In 1991, the Company received Final Site Clean-up Requirements Orders from the California Regional
Water Quality Control Board relating to the three sites. The Company has entered into settlement agreements
with other responsible parties on two of the orders. During the term of such agreements other parties have agreed
to assume most of the foreseeable costs as well as the primary role in conducting remediation activities under the
orders. The Company remains responsible for additional costs beyond the scope of the agreements as well as all
remaining costs in the event that the other parties do not fulfill their obligations under the settlement agreements.

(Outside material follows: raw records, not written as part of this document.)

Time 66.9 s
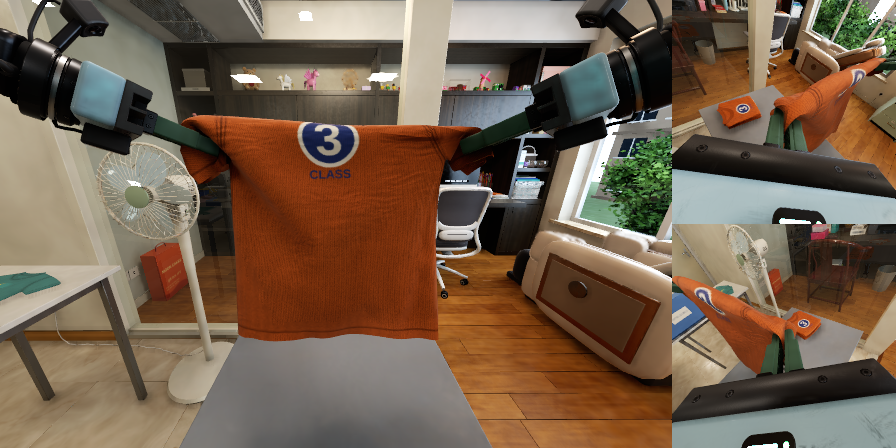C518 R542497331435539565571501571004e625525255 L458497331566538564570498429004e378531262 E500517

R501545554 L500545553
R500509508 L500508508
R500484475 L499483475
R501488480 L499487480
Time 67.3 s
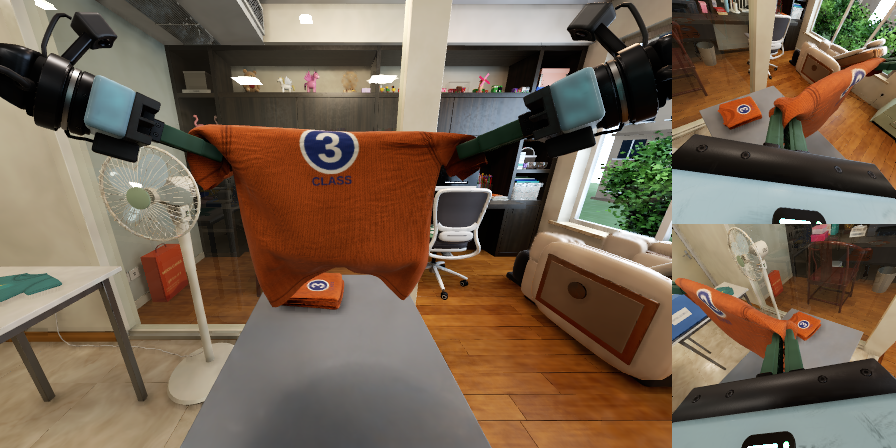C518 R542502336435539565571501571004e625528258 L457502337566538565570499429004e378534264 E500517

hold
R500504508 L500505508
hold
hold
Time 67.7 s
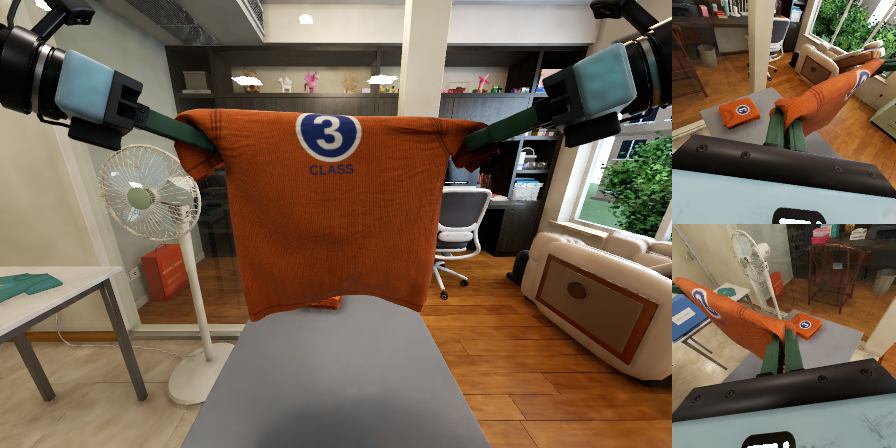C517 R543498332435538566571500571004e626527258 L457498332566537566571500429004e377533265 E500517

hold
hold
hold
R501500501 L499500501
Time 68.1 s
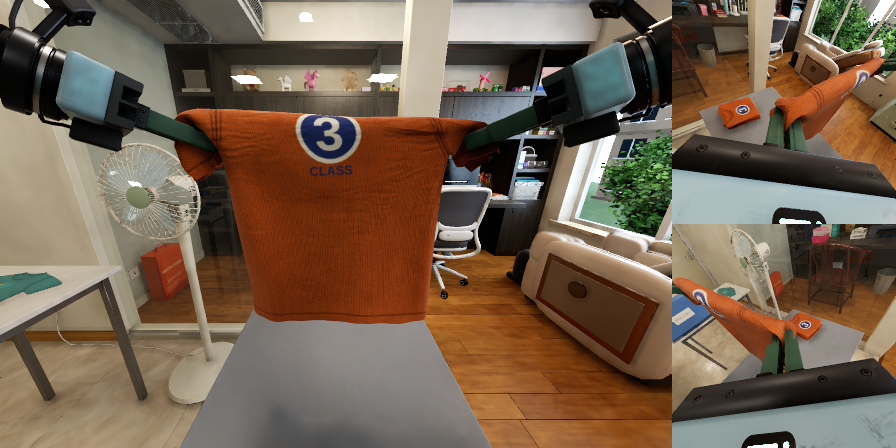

To address anticipated future remediation costs under the orders, the Company has computed and recorded
an estimated environmental liability of approximately $3.6 million and has not recorded any potential insurance
recoveries in determining the estimated costs of the cleanup. The progress of future remediation efforts cannot be
predicted with certainty and these costs may change. The Company believes that any amount in addition to what
has already been accrued would not be material.
Legal Matters
SGI (Graphics Properties Holding, Inc.) v. ATI and AMD, Case No. 06-C-0611 in the United States District
Court for the Western District of Wisconsin
On October 23, 2006, Silicon Graphics Inc. (SGI) filed a patent infringement lawsuit against ATI and AMD
in the United States District Court for the Western District of Wisconsin. SGI alleged that certain ATI products
infringe U.S. Patent No. 6,650,327 (the ‘327 patent) and later amended its complaint to add two additional
patents. The Company asserted counterclaims against SGI. SGI later abandoned its claims as to one patent, the
District Court granted the Company’s motion for summary judgment of non-infringement as to a second patent,
and the District Court also granted in part the Company’s motion for summary judgment of non-infringement on
the ‘327 patent. Immediately following the District Court’s entry of partial summary judgment, SGI moved to
dismiss its remaining infringement claims, and those claims were dismissed. The District Court granted the
Company’s request to proceed with the trial on its counterclaims of invalidity and inequitable conduct. The jury
verdict on February 8, 2008, found that certain claims of one of SGI’s patents were not invalid, and the District
Court subsequently dismissed an inequitable conduct claim raised by the Company. The Company and SGI both
appealed various aspects of the District Court’s rulings to the Court of Appeals for the Federal Circuit.